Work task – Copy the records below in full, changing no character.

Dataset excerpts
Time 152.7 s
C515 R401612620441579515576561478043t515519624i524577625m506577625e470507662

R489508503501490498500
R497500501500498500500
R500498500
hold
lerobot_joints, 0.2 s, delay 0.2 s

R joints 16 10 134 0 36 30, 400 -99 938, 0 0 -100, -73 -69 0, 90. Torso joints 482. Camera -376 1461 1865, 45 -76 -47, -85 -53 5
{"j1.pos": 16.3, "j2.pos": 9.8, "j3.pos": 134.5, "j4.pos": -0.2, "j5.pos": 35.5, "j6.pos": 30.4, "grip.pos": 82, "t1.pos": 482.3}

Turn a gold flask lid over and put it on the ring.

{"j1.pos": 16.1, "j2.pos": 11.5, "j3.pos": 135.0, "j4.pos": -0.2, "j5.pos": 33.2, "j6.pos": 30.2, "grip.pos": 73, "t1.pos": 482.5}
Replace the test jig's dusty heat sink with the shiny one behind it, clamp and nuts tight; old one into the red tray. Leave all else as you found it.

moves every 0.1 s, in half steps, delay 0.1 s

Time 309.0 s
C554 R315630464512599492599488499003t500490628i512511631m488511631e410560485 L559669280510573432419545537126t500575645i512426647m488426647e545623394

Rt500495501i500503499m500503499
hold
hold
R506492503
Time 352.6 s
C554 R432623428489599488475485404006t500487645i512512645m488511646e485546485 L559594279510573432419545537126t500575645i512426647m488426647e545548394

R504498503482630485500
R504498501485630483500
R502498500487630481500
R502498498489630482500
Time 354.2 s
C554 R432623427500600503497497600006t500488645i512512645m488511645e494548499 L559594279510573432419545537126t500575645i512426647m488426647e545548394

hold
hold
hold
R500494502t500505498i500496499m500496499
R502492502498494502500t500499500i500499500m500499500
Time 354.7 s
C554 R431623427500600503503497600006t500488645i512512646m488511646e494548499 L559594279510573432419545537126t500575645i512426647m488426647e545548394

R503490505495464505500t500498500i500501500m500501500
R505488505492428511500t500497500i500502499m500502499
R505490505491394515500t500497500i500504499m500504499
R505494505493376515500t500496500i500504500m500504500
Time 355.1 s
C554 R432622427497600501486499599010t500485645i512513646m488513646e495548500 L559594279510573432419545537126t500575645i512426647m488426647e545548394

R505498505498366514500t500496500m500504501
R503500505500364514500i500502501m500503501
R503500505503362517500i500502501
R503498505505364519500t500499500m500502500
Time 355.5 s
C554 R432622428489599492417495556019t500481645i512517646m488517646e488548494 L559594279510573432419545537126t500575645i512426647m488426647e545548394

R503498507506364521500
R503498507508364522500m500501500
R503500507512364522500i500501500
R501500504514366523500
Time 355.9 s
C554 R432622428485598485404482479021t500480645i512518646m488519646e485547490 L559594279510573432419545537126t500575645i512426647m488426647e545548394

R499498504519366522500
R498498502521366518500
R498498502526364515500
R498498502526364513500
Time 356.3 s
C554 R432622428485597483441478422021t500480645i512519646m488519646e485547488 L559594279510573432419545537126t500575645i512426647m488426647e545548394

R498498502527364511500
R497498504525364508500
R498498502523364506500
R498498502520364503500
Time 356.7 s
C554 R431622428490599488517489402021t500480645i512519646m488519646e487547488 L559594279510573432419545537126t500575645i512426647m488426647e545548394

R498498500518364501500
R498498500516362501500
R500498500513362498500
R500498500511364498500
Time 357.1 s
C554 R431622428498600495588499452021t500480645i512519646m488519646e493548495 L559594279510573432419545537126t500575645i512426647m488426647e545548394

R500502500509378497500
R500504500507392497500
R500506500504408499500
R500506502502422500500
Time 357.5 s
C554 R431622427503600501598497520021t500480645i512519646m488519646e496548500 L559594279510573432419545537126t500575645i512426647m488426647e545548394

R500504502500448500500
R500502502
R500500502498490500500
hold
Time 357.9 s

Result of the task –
Time 152.7 s
C515 R401612620441579515576561478043t515519624i524577625m506577625e470507662

R489508503501490498500
R497500501500498500500
R500498500
hold
lerobot_joints, 0.2 s, delay 0.2 s

R joints 16 10 134 0 36 30, 400 -99 938, 0 0 -100, -73 -69 0, 90. Torso joints 482. Camera -376 1461 1865, 45 -76 -47, -85 -53 5
{"j1.pos": 16.3, "j2.pos": 9.8, "j3.pos": 134.5, "j4.pos": -0.2, "j5.pos": 35.5, "j6.pos": 30.4, "grip.pos": 82, "t1.pos": 482.3}

Turn a gold flask lid over and put it on the ring.

{"j1.pos": 16.1, "j2.pos": 11.5, "j3.pos": 135.0, "j4.pos": -0.2, "j5.pos": 33.2, "j6.pos": 30.2, "grip.pos": 73, "t1.pos": 482.5}
Replace the test jig's dusty heat sink with the shiny one behind it, clamp and nuts tight; old one into the red tray. Leave all else as you found it.

moves every 0.1 s, in half steps, delay 0.1 s

Time 309.0 s
C554 R315630464512599492599488499003t500490628i512511631m488511631e410560485 L559669280510573432419545537126t500575645i512426647m488426647e545623394

Rt500495501i500503499m500503499
hold
hold
R506492503
Time 352.6 s
C554 R432623428489599488475485404006t500487645i512512645m488511646e485546485 L559594279510573432419545537126t500575645i512426647m488426647e545548394

R504498503482630485500
R504498501485630483500
R502498500487630481500
R502498498489630482500
Time 354.2 s
C554 R432623427500600503497497600006t500488645i512512645m488511645e494548499 L559594279510573432419545537126t500575645i512426647m488426647e545548394

hold
hold
hold
R500494502t500505498i500496499m500496499
R502492502498494502500t500499500i500499500m500499500
Time 354.7 s
C554 R431623427500600503503497600006t500488645i512512646m488511646e494548499 L559594279510573432419545537126t500575645i512426647m488426647e545548394

R503490505495464505500t500498500i500501500m500501500
R505488505492428511500t500497500i500502499m500502499
R505490505491394515500t500497500i500504499m500504499
R505494505493376515500t500496500i500504500m500504500
Time 355.1 s
C554 R432622427497600501486499599010t500485645i512513646m488513646e495548500 L559594279510573432419545537126t500575645i512426647m488426647e545548394

R505498505498366514500t500496500m500504501
R503500505500364514500i500502501m500503501
R503500505503362517500i500502501
R503498505505364519500t500499500m500502500
Time 355.5 s
C554 R432622428489599492417495556019t500481645i512517646m488517646e488548494 L559594279510573432419545537126t500575645i512426647m488426647e545548394

R503498507506364521500
R503498507508364522500m500501500
R503500507512364522500i500501500
R501500504514366523500
Time 355.9 s
C554 R432622428485598485404482479021t500480645i512518646m488519646e485547490 L559594279510573432419545537126t500575645i512426647m488426647e545548394

R499498504519366522500
R498498502521366518500
R498498502526364515500
R498498502526364513500
Time 356.3 s
C554 R432622428485597483441478422021t500480645i512519646m488519646e485547488 L559594279510573432419545537126t500575645i512426647m488426647e545548394

R498498502527364511500
R497498504525364508500
R498498502523364506500
R498498502520364503500
Time 356.7 s
C554 R431622428490599488517489402021t500480645i512519646m488519646e487547488 L559594279510573432419545537126t500575645i512426647m488426647e545548394

R498498500518364501500
R498498500516362501500
R500498500513362498500
R500498500511364498500
Time 357.1 s
C554 R431622428498600495588499452021t500480645i512519646m488519646e493548495 L559594279510573432419545537126t500575645i512426647m488426647e545548394

R500502500509378497500
R500504500507392497500
R500506500504408499500
R500506502502422500500
Time 357.5 s
C554 R431622427503600501598497520021t500480645i512519646m488519646e496548500 L559594279510573432419545537126t500575645i512426647m488426647e545548394

R500504502500448500500
R500502502
R500500502498490500500
hold
Time 357.9 s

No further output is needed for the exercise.